Completely uncontroversial PI comment on paper writing
September 29, 2016
Go!
Responding to Targeted NIH Grant Funding Opportunity Announcements
September 29, 2016
The NIH FOAs come in many flavors of specificity. Some, usually Program Announcements, are very broad and appear to permit a wide range of applications to fit within them. My favorite example of this is NIDA’s “Neuroscience Research on Drug Abuse” PA.
They also come in highly specific varieties, generally as RFAs.
The targeted FOA is my topic for the day because they can be frustrating in the extreme. No matter how finely described for the type, these FOA are inevitably too broad to let each and every interested PI know exactly how to craft her application. Or, more importantly, whether to bother. There is always a scientific contact, a Program Officer, listed so the first thing to do is email or call this person. This can also be frustrating. Sometimes one gets great advice, sometimes it is perplexing.
As always, I can only offer up the way I look at these things.
As an applicant PI facing an FOA that seems vaguely of interest to me, I have several variables that are at play. First, despite the fact that Program may have written the FOA in a particular way, this doesn’t mean that they really know what they want. The FOA language may be a committee result or it may just not have been thought that a highly specific type of proposal was necessary to satisfy what goals and motivations existed.
Second, even if they do know what they want in Programville, peer review is always the primary driver. If you can’t escape triage it is highly unlikely that Program will fund your application, even if it fits their intent to a T. So as the applicant PI, I have to consider how peers are likely to interpret the FOA and how they are likely to apply it to my application. It is not impossible that the advice and perspective given to the prospective PI by the contact PO flies rather severely in the face of that PIs best estimate of what is likely to occur during peer review. This leaves a conundrum.
How to best navigate peer review and also serve up a proposal that is attractive to Program, in case they are looking to reach down out of the order of review for a proposal that matches what they want.

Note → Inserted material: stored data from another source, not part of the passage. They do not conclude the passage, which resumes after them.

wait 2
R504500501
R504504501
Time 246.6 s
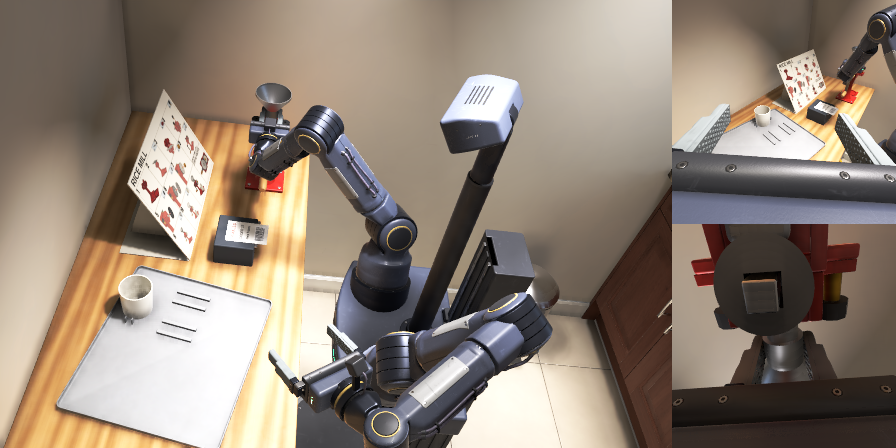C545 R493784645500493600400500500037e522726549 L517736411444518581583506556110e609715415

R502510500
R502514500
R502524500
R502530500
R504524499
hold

Finally, as I mention now and again there is an advocacy role for the PI when applying for NIH funding. It is part and parcel of the job of the PI to tell Program what they should be funding. By, of course, serving up such a brilliantly argued application that they see that your take on their FOA is the best take. Even if this may not have been what was their intent in the first place. This also, btw, applies to the study section members. Your job is in part to convince them, not to meet whatever their preconceptions or reading of the FOA might be.

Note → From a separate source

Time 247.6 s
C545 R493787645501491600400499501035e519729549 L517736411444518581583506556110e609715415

Somehow, the PI has to stew all of these considerations together and come up with a plan for the best possible proposal. Unfortunately, you can miss the mark. Not because your application is necessarily weak or your work doesn’t fit the FOA in some objective sense. Merely because you have decided to make choices, gambles and interpretations that have led you in a particular direction, which may very well be the “wrong” direction.

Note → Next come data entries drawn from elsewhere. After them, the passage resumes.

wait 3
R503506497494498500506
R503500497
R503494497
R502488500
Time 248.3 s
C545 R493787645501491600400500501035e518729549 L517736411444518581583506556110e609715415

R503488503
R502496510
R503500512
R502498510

Most severely, you might be rejected without review. This can happen. If you do not meet the PO’s idea of being within the necessary scope of what they would ever plan to fund, no matter the score, you could have your application prevented from being routed to the study section.
Alternately, you might get triaged by a panel that just doesn’t see it your way. That wonders if you, the idiot PI, was reading the same FOA that they are. It happens.
Finally, you might get a good score and Program may decide to skip over it for lack of responsiveness to their intent. Or you may be in the grey zone and fail to get a pickup because other grants scoring below yours are deemed closer to what they want to fund.
My point for today is that I think this is necessary error in the system. It is not evidence of a wholesale problem with the NIH FOA approach if you shoot wide to the left. If you fail to really understand the intent of the FOA as written. Or if you come away from your initial chat with the PO with a misguided understanding. Or even if you run into the buzzsaw of a review panel that rebels against the FOA.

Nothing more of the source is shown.